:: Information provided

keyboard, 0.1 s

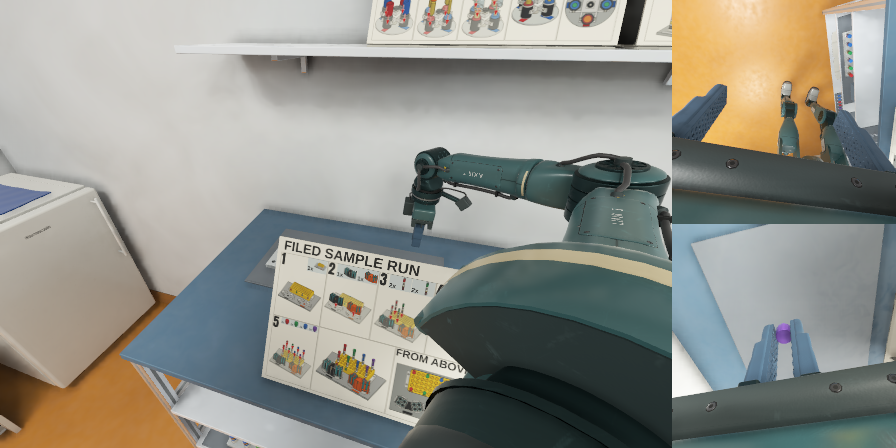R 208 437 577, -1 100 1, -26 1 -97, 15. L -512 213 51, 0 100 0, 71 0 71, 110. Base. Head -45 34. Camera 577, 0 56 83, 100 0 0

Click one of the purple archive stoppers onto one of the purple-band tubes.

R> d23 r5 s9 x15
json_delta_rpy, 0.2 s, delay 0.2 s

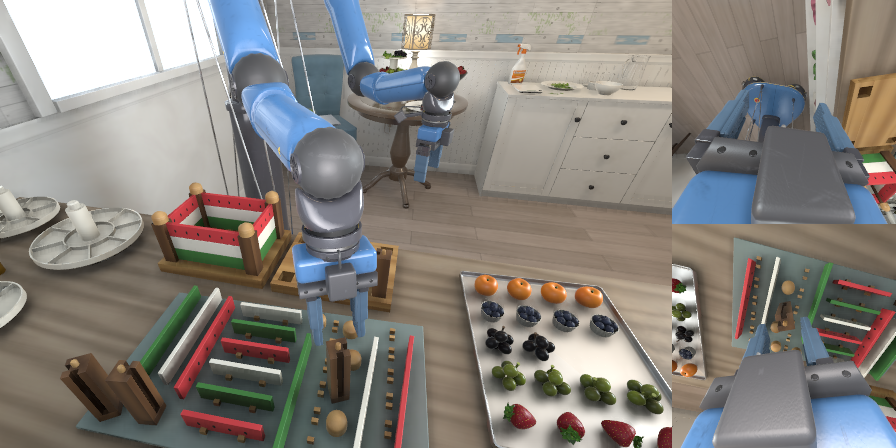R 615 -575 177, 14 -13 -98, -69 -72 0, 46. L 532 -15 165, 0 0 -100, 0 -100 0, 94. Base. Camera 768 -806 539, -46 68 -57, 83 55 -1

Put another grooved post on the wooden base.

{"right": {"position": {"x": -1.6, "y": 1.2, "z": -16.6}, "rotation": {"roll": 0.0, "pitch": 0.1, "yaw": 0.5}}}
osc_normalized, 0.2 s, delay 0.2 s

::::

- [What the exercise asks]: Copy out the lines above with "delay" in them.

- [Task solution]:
json_delta_rpy, 0.2 s, delay 0.2 s
osc_normalized, 0.2 s, delay 0.2 s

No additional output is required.